Pictures/ |- 2013/ |- file1.jpg |- file2.jpg |- 2014/ |- file1.jpg |- file3.jpg |- file4.jpg
Then it will know that 2014/file1.jpg and 2014/file3.jpg are the same, but if I now rename 2014' to 2015', it will think that 2015/file1.jpg, 2015/file3.jpg and 2015/file4.jpg are completely new files. This can be a problem if, for instance, 2014 was weighted 50Gb, because this means a backup that is stupidly going to consume 50Gb of external hardrive space for... essentially nothing.
Now, we have to be very careful when designing a new backup solution, because your backup solution is not the place place where you want to show how clever you are. Your backup solution is what saves your ass if one day you have lost your primary data location and need to be up and running without fuss (possibly using a completely different machine that the one you had).
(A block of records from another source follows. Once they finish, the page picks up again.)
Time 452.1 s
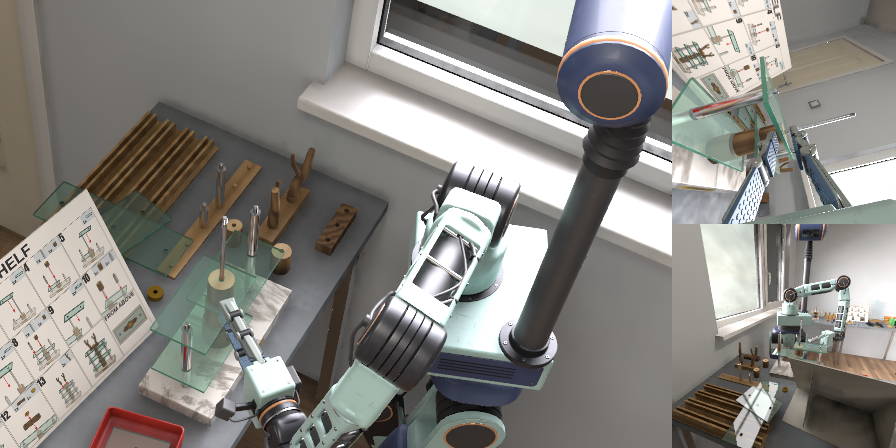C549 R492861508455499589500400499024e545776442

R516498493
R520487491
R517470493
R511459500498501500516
You do not want to find yourself in a position where your backup is not usable the day you need it, simply because whatever "program" you need to use to access it, doesn't work on your new (or borrowed) machine. More precisely, you can be clever in "making" the backup, but you should not need to be clever (or lucky) to be able to "use/consume" it the day you have lost everything but the backup.
My solution is simple. On my backup external drive, I have two folders called Datablocks and Snapshots. Datablock contains data by their sha1 and Snapshots has the natural entire file system trees (each per timestamp).
BACKUP-DRIVE/ |- Datablocks/ |- 00/01/81/sha1-0001816a94d3c43364541e78ce88ec273068bd90 |- 00/01/be/sha1-0001beb1400acda0909a32c1cf6bf492f1121e07 (etc.) |- Snapshots/ |- 2013-12-01-110611/ |- Galaxy/ |- Encyclopaedia |- EnergyGrid (etc.)
The backup logic is simple, when backing up, my program first stores the datablock in Datablocks (if it wasn't already there), and then creates a hard link from the datablock to the file it needs to add in the Snapshots subfolder.
This has few advantages:
- My data is directly accessible in its most natural form (in Snapshots), and in particular any operating system can read it (as long as it understand the filesystem the drive is in, HFS+ in my case).
- It uses space significantly better than Time Machine (a piece of data is stored only once regardless of how many snapshots it appears in).
- Garbage collection is unambiguous and easy to implement: remove any datablock whose link-count is 1 (because this means that they are no longer referenced from any snapshot)
I obviously need to be careful if one day I want to make a copy of my primary backup drive. A straightforward copy (the way the Finder would do it), would break the hard links and blow up space on the new drive). Remedy: use rsync with the --hard-links option.